Commenting on the drilling start, Rosneft Chairman of the Management Board, Igor Sechin said: “Rosneft team has already demonstrated their competence in Russia during the successful drilling of the world's northernmost well in the Kara Sea, which resulted in the discovery of a new deposit, the Pobeda field. Today, the company starts a similar project as a drilling operator in international waters.

“I am sure that the experience gained in Vietnam will be used by the company not only in its activity in the southern seas; these competences will find application in planning and implementation of upstream projects in remote areas. I would especially like to emphasize that this project is an example of advanced cooperation with the company's partners in the Asia-Pacific: Petrovietnam and ONGC. We appreciate not only the current progress of joint projects implementation in Vietnam, but also the future prospects for their development.”

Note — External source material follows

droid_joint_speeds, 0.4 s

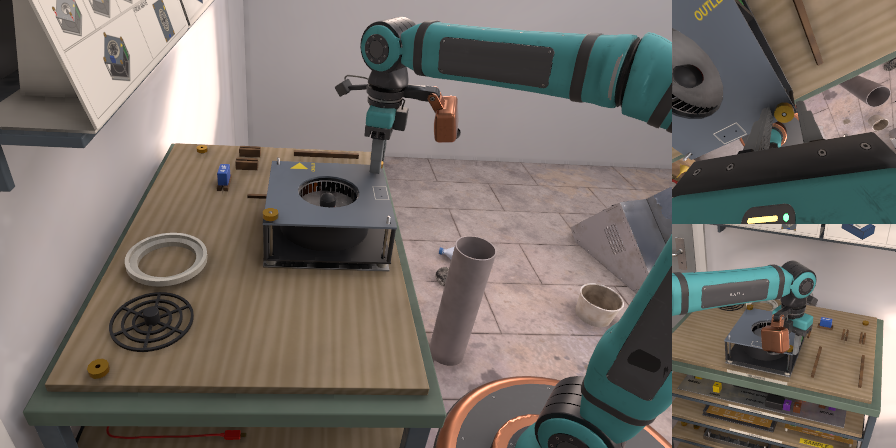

Vietnam Emerging as Important Producer

Over the past few decades Vietnam has emerged as an important oil and natural gas producer in Southeast Asia. Vietnam has boosted exploration activities, allowed for greater foreign company investment and cooperation in the oil and gas sectors and introduced market reforms to support the energy industry. These measures have helped to increase oil and gas production. Also, the country’s rapid economic growth, industrialization and export market expansion have spurred domestic energy consumption over the past decade.

Vietnam held 24.7 trillion cubic feet (Tcf) of proved natural gas reserves at the end of 2015, up from 6.8 Tcf in 2011, according to OGJ. Half of these reserves are located in the northern deepwater areas of the Song Hong basin and have high carbon dioxide contents, making the production investment costly. Major new developments are expected from ExxonMobil’s CaVoi Xanh field and the overlapping basin with Malaysia. However, low natural gas prices and the lack of gas infrastructure outside of the southern part of the country are impediments to upstream investment.

Vietnam produced 376 billion cubic feet (Bcf) of marketed natural gas in 2015, up nearly five percent from 2014 levels, all of which was domestically consumed. The country is still self-sufficient in natural gas, but PetroVietnam predicts a growing supply gap characterized by demand surpassing supply, particularly in the power sector in southern Vietnam.

The Vietnamese government plans to import LNG in the southern part of the country to help satisfy the growing demand for gas especially in the power sector. PetroVietnam Gas, a subsidiary of PetroVietnam, is developing the 48 Bcf/y-Thi Vai LNG terminal in the Vung Tau province in southern Vietnam, which is expected to be operational in 2018. A second terminal, Son My LNG, with 86 Bcf/y of capacity, is also proposed to come online in 2020. Subsequent phases are planned for the early 2020s.